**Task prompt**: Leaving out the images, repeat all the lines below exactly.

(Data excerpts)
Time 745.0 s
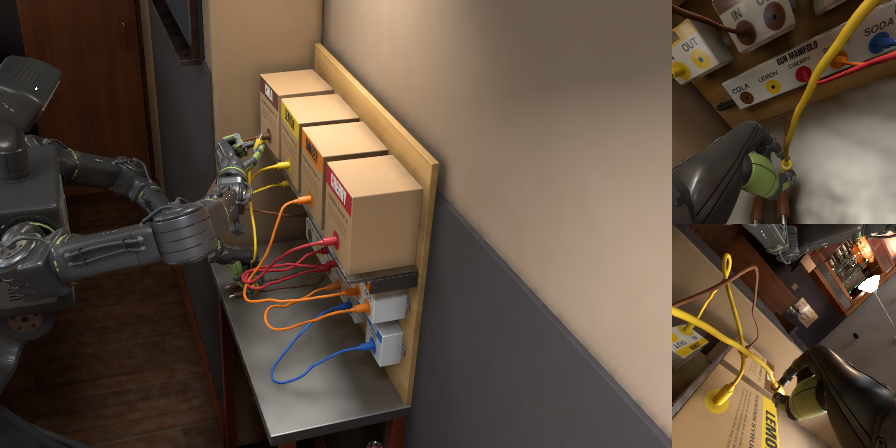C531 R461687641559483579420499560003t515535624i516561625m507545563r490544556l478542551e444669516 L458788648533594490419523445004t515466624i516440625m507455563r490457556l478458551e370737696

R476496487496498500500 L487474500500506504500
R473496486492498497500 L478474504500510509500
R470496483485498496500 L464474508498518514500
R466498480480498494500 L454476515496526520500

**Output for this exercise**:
Time 745.0 s
C531 R461687641559483579420499560003t515535624i516561625m507545563r490544556l478542551e444669516 L458788648533594490419523445004t515466624i516440625m507455563r490457556l478458551e370737696

R476496487496498500500 L487474500500506504500
R473496486492498497500 L478474504500510509500
R470496483485498496500 L464474508498518514500
R466498480480498494500 L454476515496526520500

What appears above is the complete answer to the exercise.